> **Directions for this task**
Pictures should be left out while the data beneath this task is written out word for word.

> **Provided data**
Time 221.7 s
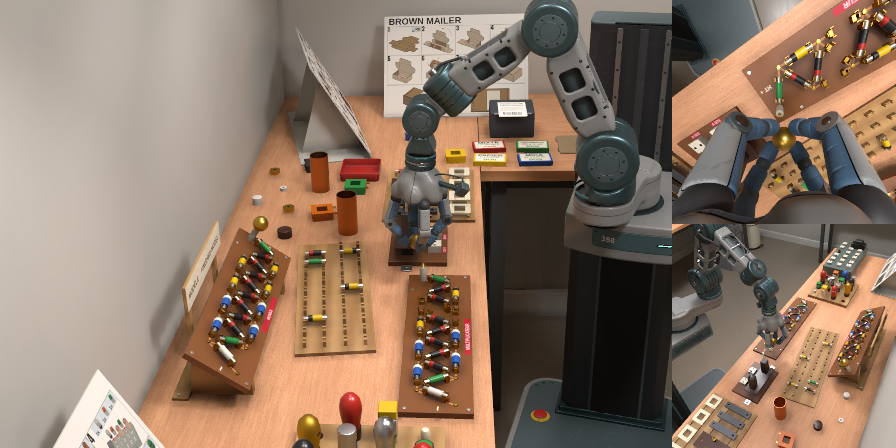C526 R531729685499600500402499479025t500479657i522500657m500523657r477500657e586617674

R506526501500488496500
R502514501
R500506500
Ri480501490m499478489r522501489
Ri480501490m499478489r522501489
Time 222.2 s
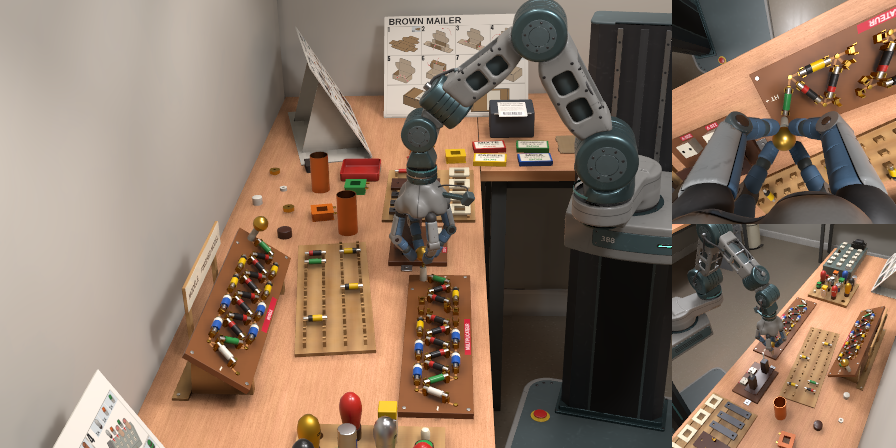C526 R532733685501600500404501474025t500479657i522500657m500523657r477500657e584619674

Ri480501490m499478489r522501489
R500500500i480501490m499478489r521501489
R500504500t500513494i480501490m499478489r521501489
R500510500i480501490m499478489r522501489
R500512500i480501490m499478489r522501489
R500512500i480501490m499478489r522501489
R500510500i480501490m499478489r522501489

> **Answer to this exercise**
Time 221.7 s
C526 R531729685499600500402499479025t500479657i522500657m500523657r477500657e586617674

R506526501500488496500
R502514501
R500506500
Ri480501490m499478489r522501489
Ri480501490m499478489r522501489
Time 222.2 s
C526 R532733685501600500404501474025t500479657i522500657m500523657r477500657e584619674

Ri480501490m499478489r522501489
R500500500i480501490m499478489r521501489
R500504500t500513494i480501490m499478489r521501489
R500510500i480501490m499478489r522501489
R500512500i480501490m499478489r522501489
R500512500i480501490m499478489r522501489
R500510500i480501490m499478489r522501489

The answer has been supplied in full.